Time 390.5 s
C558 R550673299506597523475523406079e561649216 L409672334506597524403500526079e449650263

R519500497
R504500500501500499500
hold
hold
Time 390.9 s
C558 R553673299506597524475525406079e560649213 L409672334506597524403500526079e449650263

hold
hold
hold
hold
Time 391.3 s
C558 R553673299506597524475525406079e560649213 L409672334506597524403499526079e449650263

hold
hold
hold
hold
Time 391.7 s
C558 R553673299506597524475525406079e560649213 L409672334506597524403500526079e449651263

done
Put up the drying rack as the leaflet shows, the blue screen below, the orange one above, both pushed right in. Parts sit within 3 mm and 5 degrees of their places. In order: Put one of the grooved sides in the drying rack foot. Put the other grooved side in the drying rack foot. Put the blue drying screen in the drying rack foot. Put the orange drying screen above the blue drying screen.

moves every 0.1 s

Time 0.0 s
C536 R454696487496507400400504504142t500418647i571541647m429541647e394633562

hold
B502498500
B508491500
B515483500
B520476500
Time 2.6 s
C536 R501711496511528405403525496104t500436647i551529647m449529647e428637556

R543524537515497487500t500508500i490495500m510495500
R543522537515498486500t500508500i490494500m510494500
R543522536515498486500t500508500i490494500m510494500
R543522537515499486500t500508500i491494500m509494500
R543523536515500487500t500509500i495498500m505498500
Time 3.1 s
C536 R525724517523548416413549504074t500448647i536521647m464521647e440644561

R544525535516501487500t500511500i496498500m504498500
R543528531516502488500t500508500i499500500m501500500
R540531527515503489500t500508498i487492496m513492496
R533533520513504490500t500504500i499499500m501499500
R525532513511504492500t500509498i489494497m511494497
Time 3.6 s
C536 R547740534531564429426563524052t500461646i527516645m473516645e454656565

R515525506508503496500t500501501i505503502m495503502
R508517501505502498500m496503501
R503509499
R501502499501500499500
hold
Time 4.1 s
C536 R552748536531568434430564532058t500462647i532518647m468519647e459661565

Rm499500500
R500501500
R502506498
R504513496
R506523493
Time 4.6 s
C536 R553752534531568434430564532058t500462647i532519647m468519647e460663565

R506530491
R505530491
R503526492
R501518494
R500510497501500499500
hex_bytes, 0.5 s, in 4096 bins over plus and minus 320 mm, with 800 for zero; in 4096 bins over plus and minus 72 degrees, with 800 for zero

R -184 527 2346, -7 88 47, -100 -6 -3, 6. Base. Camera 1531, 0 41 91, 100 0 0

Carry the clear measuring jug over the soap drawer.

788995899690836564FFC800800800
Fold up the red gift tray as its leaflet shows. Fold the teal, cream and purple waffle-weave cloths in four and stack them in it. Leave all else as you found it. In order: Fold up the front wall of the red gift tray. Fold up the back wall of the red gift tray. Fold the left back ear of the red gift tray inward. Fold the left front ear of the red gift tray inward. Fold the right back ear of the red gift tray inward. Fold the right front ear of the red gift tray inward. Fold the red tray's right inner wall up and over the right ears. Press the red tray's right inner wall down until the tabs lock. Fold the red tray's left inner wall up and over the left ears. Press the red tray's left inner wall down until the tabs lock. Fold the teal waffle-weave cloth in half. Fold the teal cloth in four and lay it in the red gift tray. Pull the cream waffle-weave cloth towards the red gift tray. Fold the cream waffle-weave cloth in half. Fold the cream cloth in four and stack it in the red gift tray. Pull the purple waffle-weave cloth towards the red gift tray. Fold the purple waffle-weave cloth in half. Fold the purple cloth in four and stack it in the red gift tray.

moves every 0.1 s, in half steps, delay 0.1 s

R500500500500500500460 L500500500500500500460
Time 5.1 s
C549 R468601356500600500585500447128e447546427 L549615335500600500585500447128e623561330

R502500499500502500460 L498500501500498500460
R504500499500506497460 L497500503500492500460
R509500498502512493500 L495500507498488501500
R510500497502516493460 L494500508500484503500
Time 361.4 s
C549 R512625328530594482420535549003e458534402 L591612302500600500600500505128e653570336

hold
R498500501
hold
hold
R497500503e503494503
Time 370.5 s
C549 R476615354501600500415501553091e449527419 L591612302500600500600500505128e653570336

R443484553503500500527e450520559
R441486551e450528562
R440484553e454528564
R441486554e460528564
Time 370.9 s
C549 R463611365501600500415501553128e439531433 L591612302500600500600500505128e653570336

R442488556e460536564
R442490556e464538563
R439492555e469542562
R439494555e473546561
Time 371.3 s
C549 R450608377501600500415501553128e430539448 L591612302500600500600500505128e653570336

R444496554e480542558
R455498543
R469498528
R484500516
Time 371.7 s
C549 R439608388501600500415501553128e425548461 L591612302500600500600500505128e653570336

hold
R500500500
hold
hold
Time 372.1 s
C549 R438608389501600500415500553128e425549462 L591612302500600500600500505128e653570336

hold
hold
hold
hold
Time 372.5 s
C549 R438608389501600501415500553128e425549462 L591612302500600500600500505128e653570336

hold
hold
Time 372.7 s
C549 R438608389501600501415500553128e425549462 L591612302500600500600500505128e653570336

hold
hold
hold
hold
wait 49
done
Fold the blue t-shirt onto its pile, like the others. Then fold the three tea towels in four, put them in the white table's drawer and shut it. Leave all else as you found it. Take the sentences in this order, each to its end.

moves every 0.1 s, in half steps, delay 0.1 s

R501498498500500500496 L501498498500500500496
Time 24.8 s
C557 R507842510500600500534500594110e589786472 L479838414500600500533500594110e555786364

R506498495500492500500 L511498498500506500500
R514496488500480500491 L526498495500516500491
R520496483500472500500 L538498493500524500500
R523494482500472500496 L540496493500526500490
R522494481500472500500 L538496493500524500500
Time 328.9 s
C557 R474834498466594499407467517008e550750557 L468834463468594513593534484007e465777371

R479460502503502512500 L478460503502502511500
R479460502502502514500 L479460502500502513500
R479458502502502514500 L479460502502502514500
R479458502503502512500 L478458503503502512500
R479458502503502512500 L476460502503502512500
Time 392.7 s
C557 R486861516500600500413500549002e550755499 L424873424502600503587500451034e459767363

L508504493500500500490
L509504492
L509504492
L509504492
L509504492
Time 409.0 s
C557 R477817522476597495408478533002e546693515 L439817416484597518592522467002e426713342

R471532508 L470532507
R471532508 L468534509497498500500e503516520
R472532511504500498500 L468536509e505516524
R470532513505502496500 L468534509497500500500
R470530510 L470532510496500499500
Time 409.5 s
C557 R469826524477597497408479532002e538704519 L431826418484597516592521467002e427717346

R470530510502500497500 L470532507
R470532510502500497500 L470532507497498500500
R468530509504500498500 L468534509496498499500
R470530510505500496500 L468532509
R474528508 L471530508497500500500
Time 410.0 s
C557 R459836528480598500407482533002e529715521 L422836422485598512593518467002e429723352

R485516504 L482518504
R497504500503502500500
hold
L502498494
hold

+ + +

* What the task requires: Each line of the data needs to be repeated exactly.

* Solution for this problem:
Time 390.5 s
C558 R550673299506597523475523406079e561649216 L409672334506597524403500526079e449650263

R519500497
R504500500501500499500
hold
hold
Time 390.9 s
C558 R553673299506597524475525406079e560649213 L409672334506597524403500526079e449650263

hold
hold
hold
hold
Time 391.3 s
C558 R553673299506597524475525406079e560649213 L409672334506597524403499526079e449650263

hold
hold
hold
hold
Time 391.7 s
C558 R553673299506597524475525406079e560649213 L409672334506597524403500526079e449651263

done
Put up the drying rack as the leaflet shows, the blue screen below, the orange one above, both pushed right in. Parts sit within 3 mm and 5 degrees of their places. In order: Put one of the grooved sides in the drying rack foot. Put the other grooved side in the drying rack foot. Put the blue drying screen in the drying rack foot. Put the orange drying screen above the blue drying screen.

moves every 0.1 s

Time 0.0 s
C536 R454696487496507400400504504142t500418647i571541647m429541647e394633562

hold
B502498500
B508491500
B515483500
B520476500
Time 2.6 s
C536 R501711496511528405403525496104t500436647i551529647m449529647e428637556

R543524537515497487500t500508500i490495500m510495500
R543522537515498486500t500508500i490494500m510494500
R543522536515498486500t500508500i490494500m510494500
R543522537515499486500t500508500i491494500m509494500
R543523536515500487500t500509500i495498500m505498500
Time 3.1 s
C536 R525724517523548416413549504074t500448647i536521647m464521647e440644561

R544525535516501487500t500511500i496498500m504498500
R543528531516502488500t500508500i499500500m501500500
R540531527515503489500t500508498i487492496m513492496
R533533520513504490500t500504500i499499500m501499500
R525532513511504492500t500509498i489494497m511494497
Time 3.6 s
C536 R547740534531564429426563524052t500461646i527516645m473516645e454656565

R515525506508503496500t500501501i505503502m495503502
R508517501505502498500m496503501
R503509499
R501502499501500499500
hold
Time 4.1 s
C536 R552748536531568434430564532058t500462647i532518647m468519647e459661565

Rm499500500
R500501500
R502506498
R504513496
R506523493
Time 4.6 s
C536 R553752534531568434430564532058t500462647i532519647m468519647e460663565

R506530491
R505530491
R503526492
R501518494
R500510497501500499500
hex_bytes, 0.5 s, in 4096 bins over plus and minus 320 mm, with 800 for zero; in 4096 bins over plus and minus 72 degrees, with 800 for zero

R -184 527 2346, -7 88 47, -100 -6 -3, 6. Base. Camera 1531, 0 41 91, 100 0 0

Carry the clear measuring jug over the soap drawer.

788995899690836564FFC800800800
Fold up the red gift tray as its leaflet shows. Fold the teal, cream and purple waffle-weave cloths in four and stack them in it. Leave all else as you found it. In order: Fold up the front wall of the red gift tray. Fold up the back wall of the red gift tray. Fold the left back ear of the red gift tray inward. Fold the left front ear of the red gift tray inward. Fold the right back ear of the red gift tray inward. Fold the right front ear of the red gift tray inward. Fold the red tray's right inner wall up and over the right ears. Press the red tray's right inner wall down until the tabs lock. Fold the red tray's left inner wall up and over the left ears. Press the red tray's left inner wall down until the tabs lock. Fold the teal waffle-weave cloth in half. Fold the teal cloth in four and lay it in the red gift tray. Pull the cream waffle-weave cloth towards the red gift tray. Fold the cream waffle-weave cloth in half. Fold the cream cloth in four and stack it in the red gift tray. Pull the purple waffle-weave cloth towards the red gift tray. Fold the purple waffle-weave cloth in half. Fold the purple cloth in four and stack it in the red gift tray.

moves every 0.1 s, in half steps, delay 0.1 s

R500500500500500500460 L500500500500500500460
Time 5.1 s
C549 R468601356500600500585500447128e447546427 L549615335500600500585500447128e623561330

R502500499500502500460 L498500501500498500460
R504500499500506497460 L497500503500492500460
R509500498502512493500 L495500507498488501500
R510500497502516493460 L494500508500484503500
Time 361.4 s
C549 R512625328530594482420535549003e458534402 L591612302500600500600500505128e653570336

hold
R498500501
hold
hold
R497500503e503494503
Time 370.5 s
C549 R476615354501600500415501553091e449527419 L591612302500600500600500505128e653570336

R443484553503500500527e450520559
R441486551e450528562
R440484553e454528564
R441486554e460528564
Time 370.9 s
C549 R463611365501600500415501553128e439531433 L591612302500600500600500505128e653570336

R442488556e460536564
R442490556e464538563
R439492555e469542562
R439494555e473546561
Time 371.3 s
C549 R450608377501600500415501553128e430539448 L591612302500600500600500505128e653570336

R444496554e480542558
R455498543
R469498528
R484500516
Time 371.7 s
C549 R439608388501600500415501553128e425548461 L591612302500600500600500505128e653570336

hold
R500500500
hold
hold
Time 372.1 s
C549 R438608389501600500415500553128e425549462 L591612302500600500600500505128e653570336

hold
hold
hold
hold
Time 372.5 s
C549 R438608389501600501415500553128e425549462 L591612302500600500600500505128e653570336

hold
hold
Time 372.7 s
C549 R438608389501600501415500553128e425549462 L591612302500600500600500505128e653570336

hold
hold
hold
hold
wait 49
done
Fold the blue t-shirt onto its pile, like the others. Then fold the three tea towels in four, put them in the white table's drawer and shut it. Leave all else as you found it. Take the sentences in this order, each to its end.

moves every 0.1 s, in half steps, delay 0.1 s

R501498498500500500496 L501498498500500500496
Time 24.8 s
C557 R507842510500600500534500594110e589786472 L479838414500600500533500594110e555786364

R506498495500492500500 L511498498500506500500
R514496488500480500491 L526498495500516500491
R520496483500472500500 L538498493500524500500
R523494482500472500496 L540496493500526500490
R522494481500472500500 L538496493500524500500
Time 328.9 s
C557 R474834498466594499407467517008e550750557 L468834463468594513593534484007e465777371

R479460502503502512500 L478460503502502511500
R479460502502502514500 L479460502500502513500
R479458502502502514500 L479460502502502514500
R479458502503502512500 L478458503503502512500
R479458502503502512500 L476460502503502512500
Time 392.7 s
C557 R486861516500600500413500549002e550755499 L424873424502600503587500451034e459767363

L508504493500500500490
L509504492
L509504492
L509504492
L509504492
Time 409.0 s
C557 R477817522476597495408478533002e546693515 L439817416484597518592522467002e426713342

R471532508 L470532507
R471532508 L468534509497498500500e503516520
R472532511504500498500 L468536509e505516524
R470532513505502496500 L468534509497500500500
R470530510 L470532510496500499500
Time 409.5 s
C557 R469826524477597497408479532002e538704519 L431826418484597516592521467002e427717346

R470530510502500497500 L470532507
R470532510502500497500 L470532507497498500500
R468530509504500498500 L468534509496498499500
R470530510505500496500 L468532509
R474528508 L471530508497500500500
Time 410.0 s
C557 R459836528480598500407482533002e529715521 L422836422485598512593518467002e429723352

R485516504 L482518504
R497504500503502500500
hold
L502498494
hold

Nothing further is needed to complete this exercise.